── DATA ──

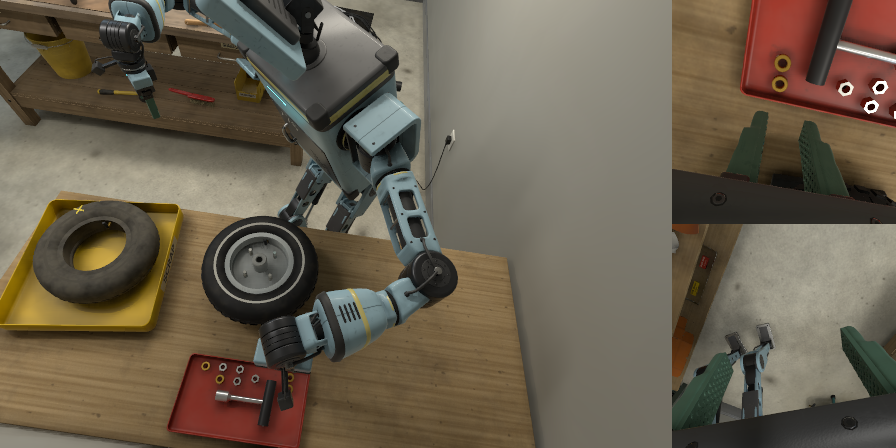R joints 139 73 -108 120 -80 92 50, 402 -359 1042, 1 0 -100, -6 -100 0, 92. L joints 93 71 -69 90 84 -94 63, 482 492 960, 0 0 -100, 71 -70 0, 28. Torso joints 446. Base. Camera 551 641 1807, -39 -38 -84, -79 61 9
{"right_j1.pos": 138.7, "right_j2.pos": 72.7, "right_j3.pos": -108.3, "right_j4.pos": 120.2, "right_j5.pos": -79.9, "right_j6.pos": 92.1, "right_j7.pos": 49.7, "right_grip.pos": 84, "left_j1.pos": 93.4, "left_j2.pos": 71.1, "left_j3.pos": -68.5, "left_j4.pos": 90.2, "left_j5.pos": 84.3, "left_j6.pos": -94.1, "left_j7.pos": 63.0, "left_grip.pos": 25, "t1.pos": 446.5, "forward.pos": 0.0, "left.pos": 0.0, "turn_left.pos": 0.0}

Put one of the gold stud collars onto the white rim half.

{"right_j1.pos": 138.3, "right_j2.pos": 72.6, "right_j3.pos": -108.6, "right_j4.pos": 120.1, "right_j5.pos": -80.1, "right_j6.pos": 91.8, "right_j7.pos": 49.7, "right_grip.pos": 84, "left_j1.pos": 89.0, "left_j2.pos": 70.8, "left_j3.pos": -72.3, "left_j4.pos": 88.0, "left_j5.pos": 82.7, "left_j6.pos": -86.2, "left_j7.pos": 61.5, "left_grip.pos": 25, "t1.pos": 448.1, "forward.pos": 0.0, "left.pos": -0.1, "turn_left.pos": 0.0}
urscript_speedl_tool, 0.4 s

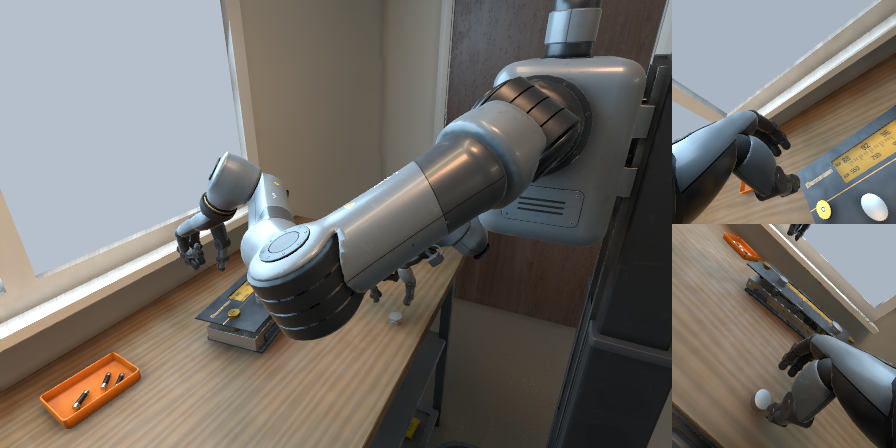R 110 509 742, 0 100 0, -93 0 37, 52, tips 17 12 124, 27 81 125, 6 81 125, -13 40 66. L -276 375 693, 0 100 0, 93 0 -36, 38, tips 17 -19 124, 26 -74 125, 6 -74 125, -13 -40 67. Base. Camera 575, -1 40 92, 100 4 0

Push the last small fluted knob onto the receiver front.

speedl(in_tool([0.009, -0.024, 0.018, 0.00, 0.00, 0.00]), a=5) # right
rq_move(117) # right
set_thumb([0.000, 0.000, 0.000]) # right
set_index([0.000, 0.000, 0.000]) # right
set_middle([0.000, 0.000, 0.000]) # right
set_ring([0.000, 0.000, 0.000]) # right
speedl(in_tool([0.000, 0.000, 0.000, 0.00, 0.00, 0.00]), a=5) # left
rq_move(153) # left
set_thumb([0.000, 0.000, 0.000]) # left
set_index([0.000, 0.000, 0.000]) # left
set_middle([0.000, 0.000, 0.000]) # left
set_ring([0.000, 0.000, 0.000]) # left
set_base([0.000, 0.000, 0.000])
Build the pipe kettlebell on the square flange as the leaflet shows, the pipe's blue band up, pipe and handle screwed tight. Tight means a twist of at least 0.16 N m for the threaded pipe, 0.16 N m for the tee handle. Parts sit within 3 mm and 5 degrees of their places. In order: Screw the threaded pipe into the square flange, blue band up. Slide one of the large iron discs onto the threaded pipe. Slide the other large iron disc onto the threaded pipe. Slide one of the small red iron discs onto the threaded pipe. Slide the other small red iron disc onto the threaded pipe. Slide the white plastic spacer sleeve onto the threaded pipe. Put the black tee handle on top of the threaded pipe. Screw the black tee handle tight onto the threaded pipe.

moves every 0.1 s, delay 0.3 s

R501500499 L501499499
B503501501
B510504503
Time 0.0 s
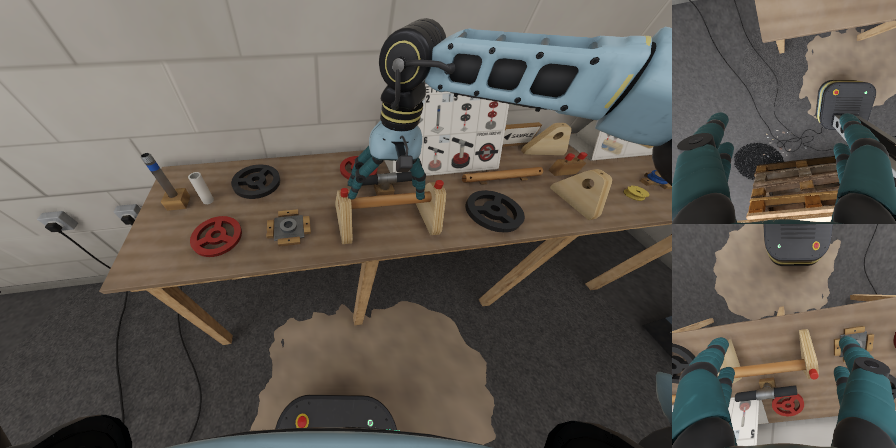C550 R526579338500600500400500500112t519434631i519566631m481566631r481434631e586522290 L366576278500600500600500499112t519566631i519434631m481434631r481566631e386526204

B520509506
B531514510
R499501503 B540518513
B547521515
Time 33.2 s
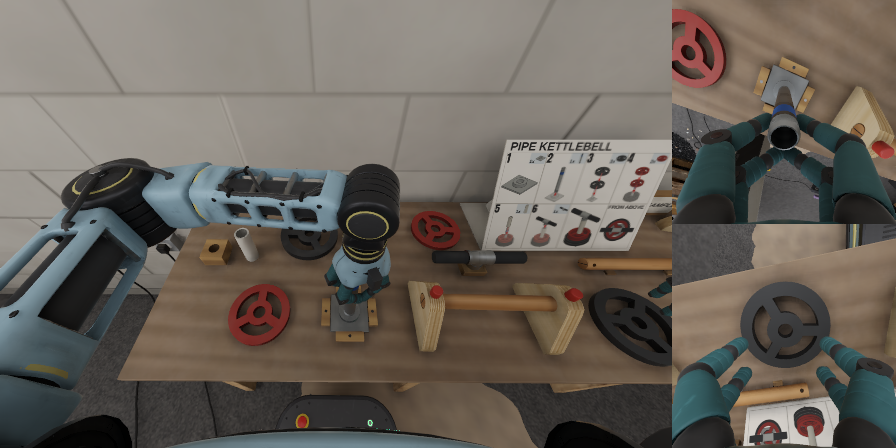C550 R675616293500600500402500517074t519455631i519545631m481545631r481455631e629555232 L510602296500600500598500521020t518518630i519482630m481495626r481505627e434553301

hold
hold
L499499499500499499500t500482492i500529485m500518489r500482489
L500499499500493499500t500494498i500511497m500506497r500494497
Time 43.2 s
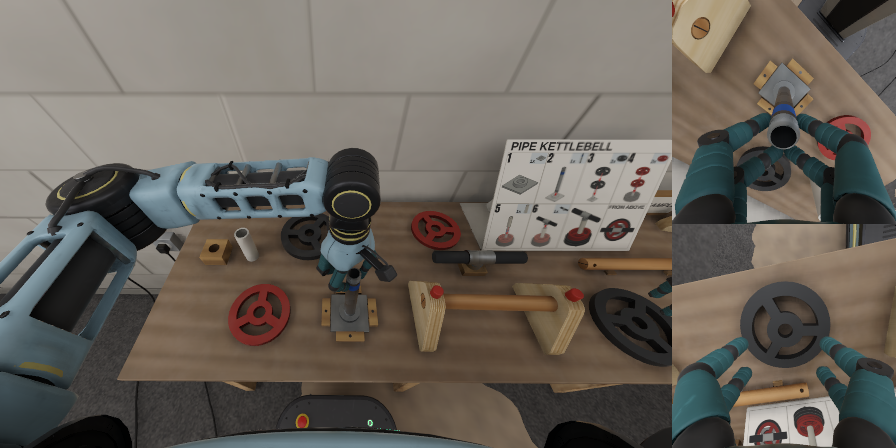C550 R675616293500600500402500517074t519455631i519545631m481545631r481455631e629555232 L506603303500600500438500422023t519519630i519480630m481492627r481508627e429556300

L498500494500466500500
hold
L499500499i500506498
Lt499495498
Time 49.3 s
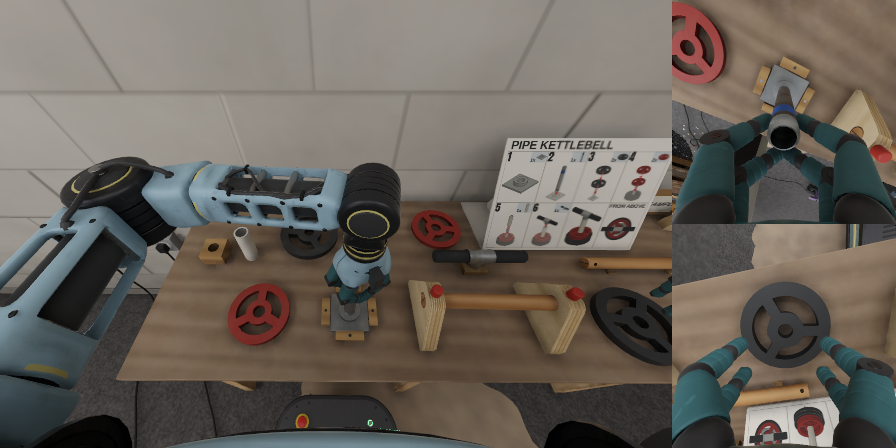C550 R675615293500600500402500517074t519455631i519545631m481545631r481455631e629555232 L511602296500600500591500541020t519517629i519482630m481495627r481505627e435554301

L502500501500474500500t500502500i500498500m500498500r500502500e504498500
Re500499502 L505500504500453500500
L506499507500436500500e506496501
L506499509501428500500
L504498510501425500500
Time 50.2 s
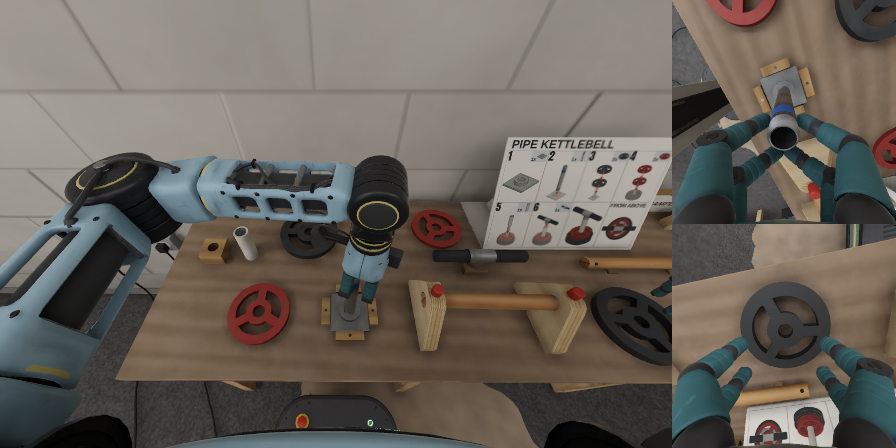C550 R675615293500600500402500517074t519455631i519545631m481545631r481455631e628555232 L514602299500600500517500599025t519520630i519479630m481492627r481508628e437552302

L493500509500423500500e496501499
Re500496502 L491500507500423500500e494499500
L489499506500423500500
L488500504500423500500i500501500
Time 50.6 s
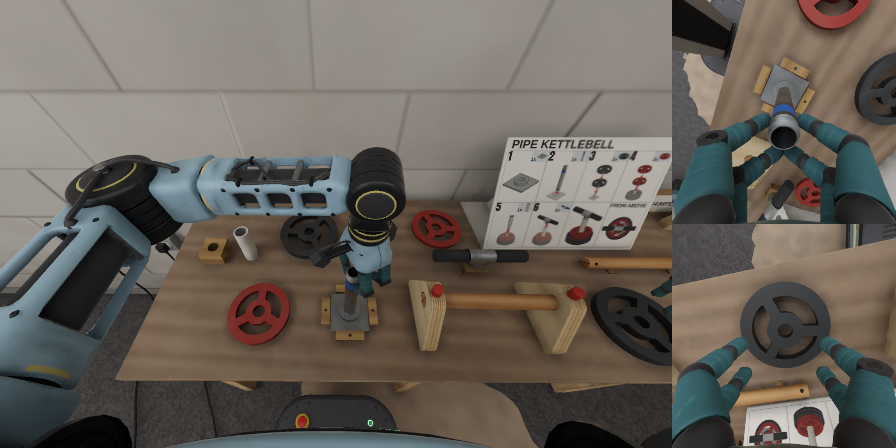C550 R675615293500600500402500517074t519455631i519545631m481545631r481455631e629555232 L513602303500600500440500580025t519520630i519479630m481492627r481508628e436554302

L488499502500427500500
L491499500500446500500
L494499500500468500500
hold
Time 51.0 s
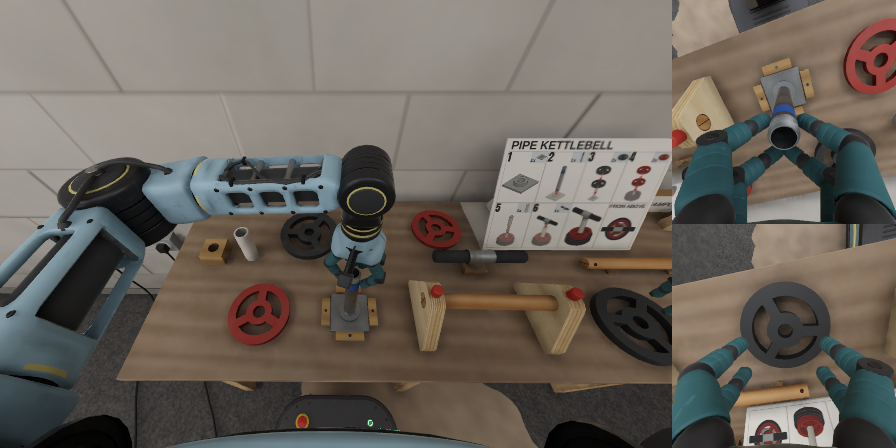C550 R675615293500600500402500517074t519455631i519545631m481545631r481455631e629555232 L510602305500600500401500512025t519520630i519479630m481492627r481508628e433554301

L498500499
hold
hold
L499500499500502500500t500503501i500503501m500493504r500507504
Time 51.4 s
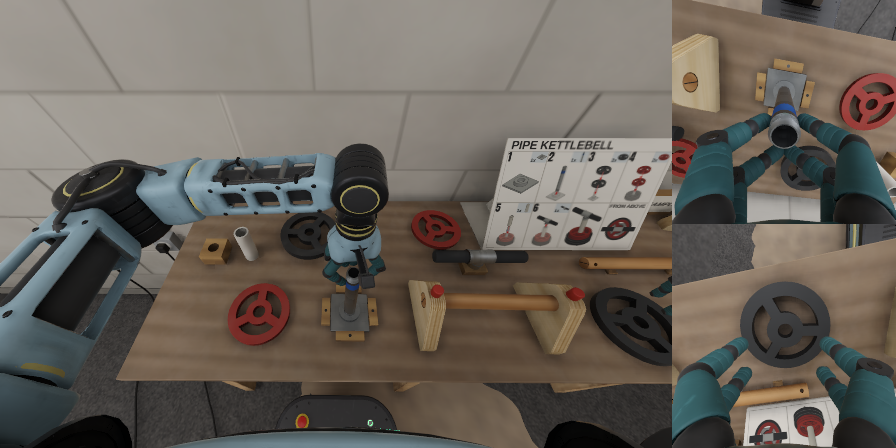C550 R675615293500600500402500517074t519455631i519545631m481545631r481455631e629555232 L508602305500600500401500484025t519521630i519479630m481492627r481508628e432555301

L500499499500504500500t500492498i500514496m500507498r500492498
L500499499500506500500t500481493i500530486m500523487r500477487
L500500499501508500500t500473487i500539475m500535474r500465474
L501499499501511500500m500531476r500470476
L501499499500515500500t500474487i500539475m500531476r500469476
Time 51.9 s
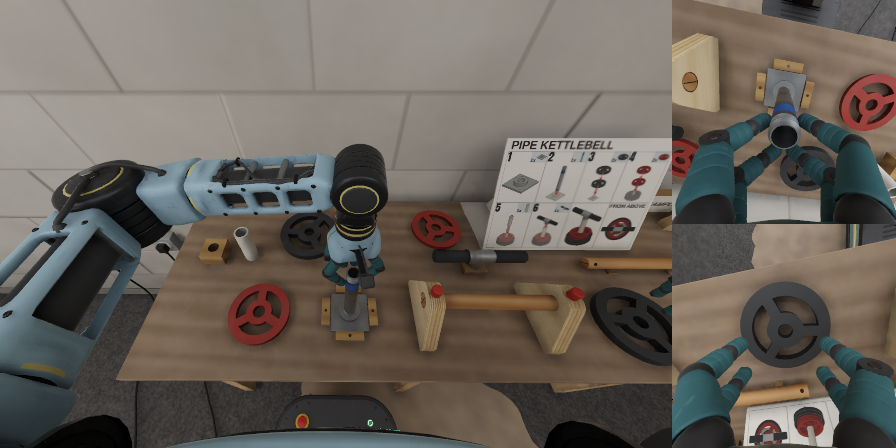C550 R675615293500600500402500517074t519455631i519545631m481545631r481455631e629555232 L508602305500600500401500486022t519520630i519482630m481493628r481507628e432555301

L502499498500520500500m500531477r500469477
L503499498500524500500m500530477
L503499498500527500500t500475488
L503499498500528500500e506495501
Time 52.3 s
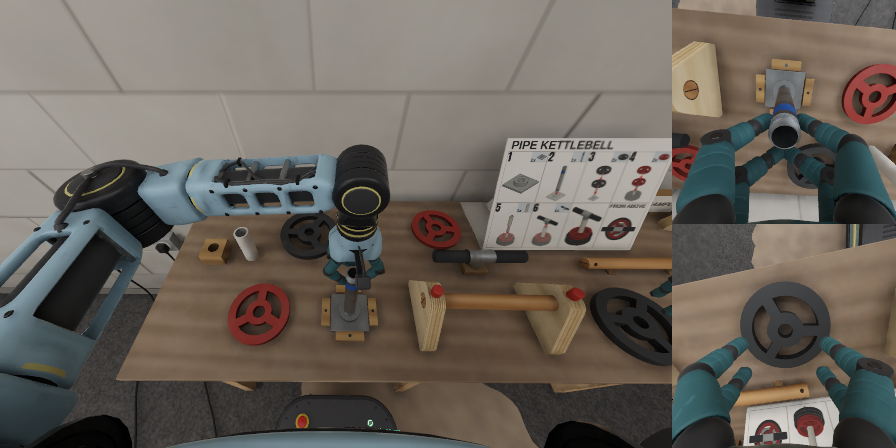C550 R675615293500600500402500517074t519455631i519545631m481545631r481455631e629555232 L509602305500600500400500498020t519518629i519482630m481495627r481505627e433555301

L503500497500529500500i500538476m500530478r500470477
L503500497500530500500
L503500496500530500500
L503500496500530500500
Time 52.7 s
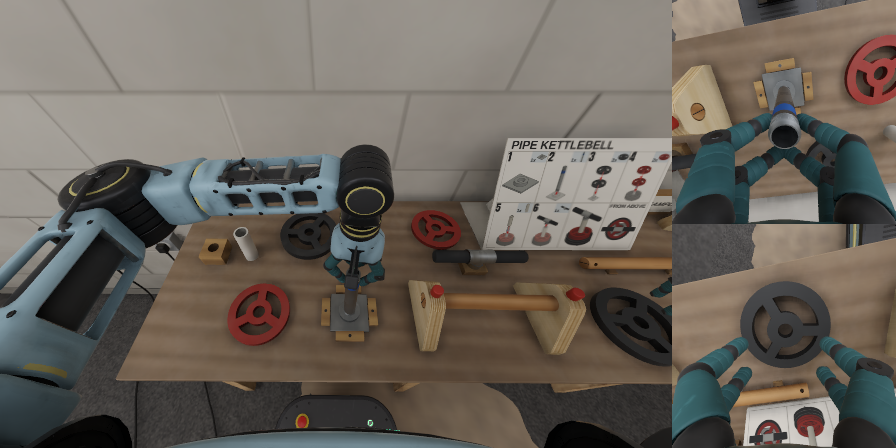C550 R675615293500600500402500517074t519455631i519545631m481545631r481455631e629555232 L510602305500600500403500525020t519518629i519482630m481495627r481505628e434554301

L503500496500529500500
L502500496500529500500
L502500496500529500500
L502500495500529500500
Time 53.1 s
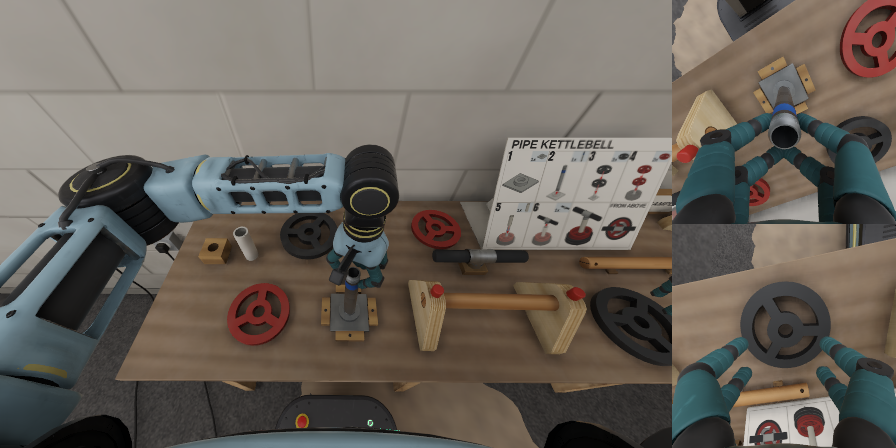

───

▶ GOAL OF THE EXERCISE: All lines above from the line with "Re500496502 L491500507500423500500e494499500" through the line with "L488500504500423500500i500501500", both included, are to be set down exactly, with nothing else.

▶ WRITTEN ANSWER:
Re500496502 L491500507500423500500e494499500
L489499506500423500500
L488500504500423500500i500501500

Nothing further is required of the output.